Earth and Planetary Science Letters
Publication Date
DOI: 10.1016/0012-821x(91)90044-i
  • Archaeology
  • Earth Science


Abstract Stratotypes defining the stages of the Early Triassic (Griesbachian, Dienerian, Smithian and Spathian) are located on Ellesmere and Axel Heiberg islands in the northern Canadian Arctic. Ammonite-rich horizons are within a clastic outer shelf-to-slope facies of thick progradational wedges of mudstones and siltstones. Three sections were sampled for magnetostratigraphy and interpreted for transgressive and regressive pulses of sedimentation. Using the ammonite zonation as a guide, the transgressive-regressive cycles and magnetostratigraphies have been correlated among the sections and to the published Triassic sequence stratigraphy time scale, thus enabling definition of the magnetic polarity pattern for the upper Griesbachian to Smithian stages in multiple sections. The magnetic polarity and associated sequence stratigraphy pattern for the lower Griesbachian and for the Spathian were derived from single sections. The Griesbachian and Dienerian stages each have two pairs of normal- and reversed-polarity chrons; the Smithian is predominantly of normal polarity, and the Spathian is predominantly of reversed polarity.

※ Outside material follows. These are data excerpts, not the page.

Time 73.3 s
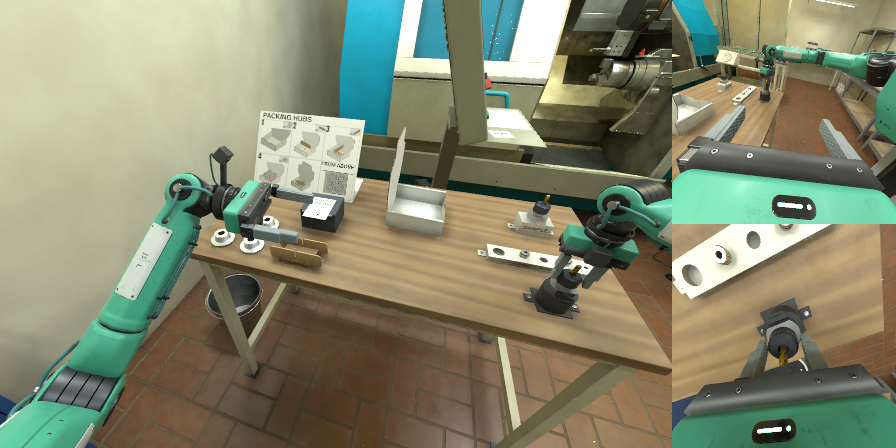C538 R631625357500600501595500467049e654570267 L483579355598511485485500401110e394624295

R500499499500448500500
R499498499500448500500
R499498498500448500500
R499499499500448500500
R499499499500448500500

This magnetic polarity time scale may help to resolve age correlations of North American redbed facies and to define the Permian-Triassic boundary. After correction for variable structural orientations, the mean directions of magnetization from the three sites converge at 296° declination, 57° inclination ( k = 60, α 95 = 16.5° ; equivalent pole = 41°N, 161°E; paleolatitude = 38°N), which is consistent with the pole derived from nearby Early Permian volcanics and supports a postulated post-Early Triassic, pre-Tertiary counterclockwise rotation of this region with respect to cratonic North America.